Pour ma part, je voudrais conclure en disant que notre présence aux côtés des victimes est naturelle, ici au cours du procès comme elle l’a été depuis six ans. En revanche, notre présence comme partie civile peut être mal comprise, dans la mesure où nous pouvons donner l’impression de combattre l’entreprise avec laquelle nous participons au long de l’année à des réunions de travail sur les questions de sécurité.
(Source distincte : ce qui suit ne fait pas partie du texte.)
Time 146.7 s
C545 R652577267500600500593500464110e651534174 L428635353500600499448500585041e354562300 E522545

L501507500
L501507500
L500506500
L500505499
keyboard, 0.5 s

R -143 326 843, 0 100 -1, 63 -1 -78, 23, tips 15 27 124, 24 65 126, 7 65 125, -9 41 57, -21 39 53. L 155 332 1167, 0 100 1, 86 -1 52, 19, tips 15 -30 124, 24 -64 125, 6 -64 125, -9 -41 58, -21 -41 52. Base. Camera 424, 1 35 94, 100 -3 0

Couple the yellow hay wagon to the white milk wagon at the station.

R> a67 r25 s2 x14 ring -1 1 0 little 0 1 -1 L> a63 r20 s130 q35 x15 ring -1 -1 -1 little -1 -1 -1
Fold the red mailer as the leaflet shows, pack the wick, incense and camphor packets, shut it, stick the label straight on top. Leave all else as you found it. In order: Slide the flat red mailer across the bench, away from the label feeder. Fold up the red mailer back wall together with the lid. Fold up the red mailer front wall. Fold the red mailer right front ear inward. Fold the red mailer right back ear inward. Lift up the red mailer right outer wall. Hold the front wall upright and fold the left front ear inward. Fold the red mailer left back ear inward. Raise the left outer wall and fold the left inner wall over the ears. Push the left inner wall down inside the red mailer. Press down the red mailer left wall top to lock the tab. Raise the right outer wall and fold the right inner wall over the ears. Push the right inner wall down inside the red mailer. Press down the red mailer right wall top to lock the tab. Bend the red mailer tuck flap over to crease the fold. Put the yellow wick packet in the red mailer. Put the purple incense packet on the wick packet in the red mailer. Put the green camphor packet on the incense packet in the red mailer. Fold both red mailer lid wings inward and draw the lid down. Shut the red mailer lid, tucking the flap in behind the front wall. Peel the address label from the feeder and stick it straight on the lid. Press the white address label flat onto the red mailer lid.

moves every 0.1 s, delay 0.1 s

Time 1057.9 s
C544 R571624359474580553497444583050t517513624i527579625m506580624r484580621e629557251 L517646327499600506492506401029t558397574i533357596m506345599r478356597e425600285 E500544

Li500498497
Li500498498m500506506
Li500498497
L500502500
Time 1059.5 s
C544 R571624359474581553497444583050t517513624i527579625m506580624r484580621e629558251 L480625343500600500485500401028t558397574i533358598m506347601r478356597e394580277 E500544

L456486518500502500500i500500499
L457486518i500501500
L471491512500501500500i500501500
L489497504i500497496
C’est qu’à nos yeux, loin d’être contradictoires, ces deux démarches sont complémentaires, toutes deux sont tournées vers la prévention des accidents. Car la procédure pénale, avec son instruction qui seule permet d’aller au fond des choses, avec la médiatisation de ses mises en examen, avec son procès public qui est toujours une heure de vérité, avec la sanction pénale qui, même si elle est considérée comme dérisoire par les familles au regard du drame qui est le leur, vient confirmer que des fautes ont été commises, cette procédure pénale est un élément essentiel de la prévention des accidents. Elle a, en elle-même, une valeur exemplaire qui est de nature à alerter et à responsabiliser tous ceux qui jouent un rôle dans la sécurité collective de leurs concitoyens.

La FENVAC ne peut donc pas être absente de cette procédure, et elle a attendu dix ans avant d’y être autorisée l’an dernier par le troisième alinéa de l’article 2-15.

Dans cette démarche, la FENVAC entend, au côté des victimes et de leurs associations, incarner à travers toutes ces affaires la permanence d’un combat contre la négligence, l’imprudence, le non respect des règlements, et tous les comportements qui entraînent les catastrophes.

Aujourd’hui Monsieur le Président, après ces débats très difficiles mais très instructifs, ce que la FENVAC attend de votre Tribunal, c’est qu’il tienne compte de la souffrance des victimes, de la souffrance de leurs parents, et que ses décisions soit pédagogiques à l’adresse des entreprises qui seraient tentées, souvent pour des raisons financières, d’oublier que la sécurité des personnes est toujours la priorité absolue."